Matthew C. Klein, The Overshoot
Meta
Times are bad in the world of sports video games, as there are fewer choices than ever when it comes to sports game franchises released. As it stands, in the simulation category, each major sports league has only a single flagship franchise: Madden in the NFL, 2K for the NBA, The Show for the MLB, EA’s NHL Series for hockey and EA Sports FC for soccer. While a lack of competition can be bad for the available product in the abstract, that is also true in real life, based on the data. Once those games stopped having a competitor, they usually fell off. The average Metascore of the games fell from 87.6 two years before each of them stopped having a major competitor, to 81.8 the first year without competition and then 75.5 after eleven years without a rival. Were those rival games good? Not always! But as is the case in actual sports, winning feels a lot better when you have to actually beat someone to do it.
Gas
Many hospital systems are phasing out the use of desflurane, an anesthetic, except in cases of medical necessity. Several anesthetics are massive pollutants, and in many cases, other medications are equally effective and often cheaper. About 600 out of 1,000 surveyed hospitals in the U.S. and Canada have dropped the routine use of desflurane, a move that contributed to a 30 percent decrease in anesthetic greenhouse gas emissions over the course of a decade. Desflurane has 2,530 times the global warming effects of carbon dioxide and is 50 times as bad as comparable anesthetics. And there are indeed comparable anesthetics: sevoflurane and isoflurane are anywhere from a third to 85 percent cheaper, anyway.
Lyme
A new study out of The Ohio State University found that the prevalence of ticks in the state is making it as risky for Lyme as Connecticut is, where the disease was first spotted. A study of ticks collected in 2010 found that Lyme was found in 2.4 percent of blacklegged ticks collected in Coshocton County, a figure that (as of this new study) is up to 47.6 percent. Ohio, once relatively safe, is now just as rough as the East Coast.
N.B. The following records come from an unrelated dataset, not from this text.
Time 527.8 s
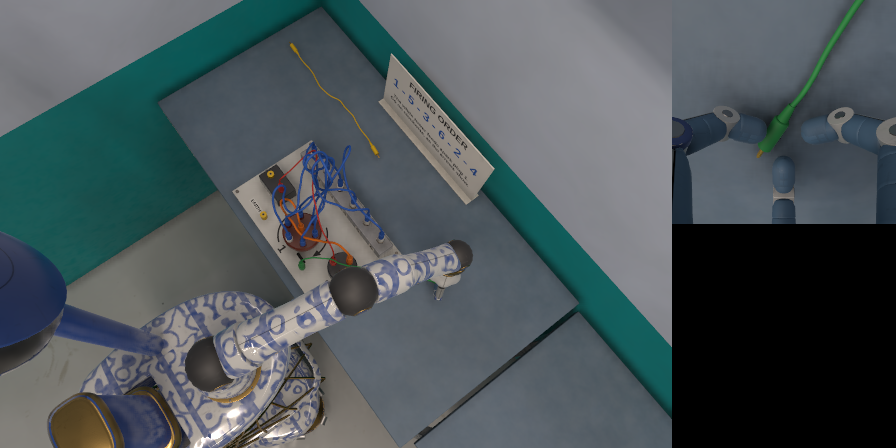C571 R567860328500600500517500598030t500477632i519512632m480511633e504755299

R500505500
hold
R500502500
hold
Emily Caldwell, The Ohio State University
Blobs
A new study published in Nature Geoscience attributes the shape of Earth’s magnetic field to two enormous blobs of superheated material surrounded by a ring of cooler rock at the base of Earth’s mantle — 2,900 kilometers under Africa and under the Pacific. The study combined paleomagnetic observations and simulations of the flow of liquid iron in the outer core, called the geodynamo, and allowed researchers to reconstruct observations of Earth’s magnetic field.
Correction: We have removed a section of today’s newsletter pertaining to a 2026 tornado forecast after an examination of the covered forecasting group raised questions about the veracity of the claim. The cited story may be found at Carrier Management.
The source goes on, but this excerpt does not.